No, it was more than embarrassment. It was outright shame.

“A bottle at a record-hop,” I said. “It’s not that I expect you to stick to all the rules, but why would you be so stupid when it comes to violating them? Jimmy, you get caught drinking and kicked off the football team, what happens to your ’Bama scholarship?”

“Prob’ly get red-shirted, I guess,” he said. “That’s all.”

“Right, and sit out a year. Actually have to make grades. Same with you, Mike. And you’d get kicked out of the Drama Club. Do you want that?”

“Nosir.” Hardly more than a whisper.

“Do you, Vince?”

“No, huh-uh, Mr. A. Absolutely nitzy. Are we still gonna do the jury one? Because if we are—”

“Don’t you know enough to shut up when a teacher’s scolding you?”

“Yessir, Mr. A.”

“You boys don’t get a pass from me next time, but this is your lucky night. What you get tonight is a valuable piece of advice: Do not fuck up your futures. Not over a pint of Five Star at a school dance you won’t even remember a year from now. Do you understand that?”

“Yessir,” Mike said. “I’m sorry.”

“Me, too,” Vince said. “Absolutely.” And crossed himself, grinning. Some of them are just built that way. And maybe the world needs a cadre of smartasses to liven things up, who knows?

“Jim?”

“Yessir,” he said. “Please don’t tell my daddy.”

“No, this is between us.” I looked them over. “You boys will find plenty of places to drink next year at college. But not at our school. You hear me?”

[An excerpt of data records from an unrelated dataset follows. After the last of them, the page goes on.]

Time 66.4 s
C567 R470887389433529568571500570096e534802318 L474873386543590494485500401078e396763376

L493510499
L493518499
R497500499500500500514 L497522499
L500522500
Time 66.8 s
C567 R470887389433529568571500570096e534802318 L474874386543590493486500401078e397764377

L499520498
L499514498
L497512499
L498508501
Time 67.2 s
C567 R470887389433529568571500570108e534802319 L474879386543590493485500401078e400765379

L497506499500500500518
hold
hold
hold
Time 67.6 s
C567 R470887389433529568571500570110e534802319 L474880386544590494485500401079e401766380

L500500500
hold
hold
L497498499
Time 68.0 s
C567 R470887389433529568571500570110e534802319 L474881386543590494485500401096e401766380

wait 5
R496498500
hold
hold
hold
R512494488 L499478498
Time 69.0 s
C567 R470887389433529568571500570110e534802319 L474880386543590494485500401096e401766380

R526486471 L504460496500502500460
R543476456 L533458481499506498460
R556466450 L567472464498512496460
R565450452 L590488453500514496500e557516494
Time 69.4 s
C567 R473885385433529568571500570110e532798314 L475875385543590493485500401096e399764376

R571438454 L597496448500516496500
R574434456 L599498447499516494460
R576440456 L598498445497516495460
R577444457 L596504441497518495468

This time they all said yessir.

“Now go back inside. Drink some punch and rinse the smell of whiskey off your breath.”

They went. I gave them time, then followed at a distance, head down, hands stuffed deep in pockets, thinking hard. Not at our school, I had said. Ours.

Come and teach, Mimi had said. That’s what you were meant to do.

2011 had never seemed more distant than it did then.

Hell, Jake Epping had never seemed so distant.

A growling tenor sax was blowing in a party-lit gym deep in the heart of Texas.

A sweet breeze carried it across the night.

A drummer was laying down an insidious off-your-seat-and-on-your-feet shuffle.

I think that’s when I decided I was never going back.

6

The growling sax and hoochie-coochie drummer were backing a group called The Diamonds. The song was “The Stroll.” The kids weren’t doing that dance, though. Not quite.

The Stroll was the first step Christy and I learned when we started going to Thursday-night dance classes.

It’s a two-by-two dance, a kind of icebreaker where each couple jives down an aisle of clapping guys and girls.

What I saw when I came back into the gym was different.

Here the boys and the girls came together, turned in each other’s arms as if waltzing, then separated again, ending up across from where they had begun.

When they were apart, their feet went back on their heels and their hips swayed forward, a move that was both charming and sexy.

As I watched from beside the snack table, Mike, Jim, and Vince joined the guys’ side.

Vince didn’t have much—to say he danced like a white boy would be an insult to white boys everywhere—but Jim and Mike moved like the athletes they were, which is to say with unconscious grace.

Pretty soon most of the girls on the other side were watching them.

“I was starting to worry about you!” Sadie shouted over the music. “Is everything all right out there?”

“Fine!” I shouted back. “What’s that dance?”

“The Madison! They’ve been doing it on Bandstand all month! Want me to teach you?”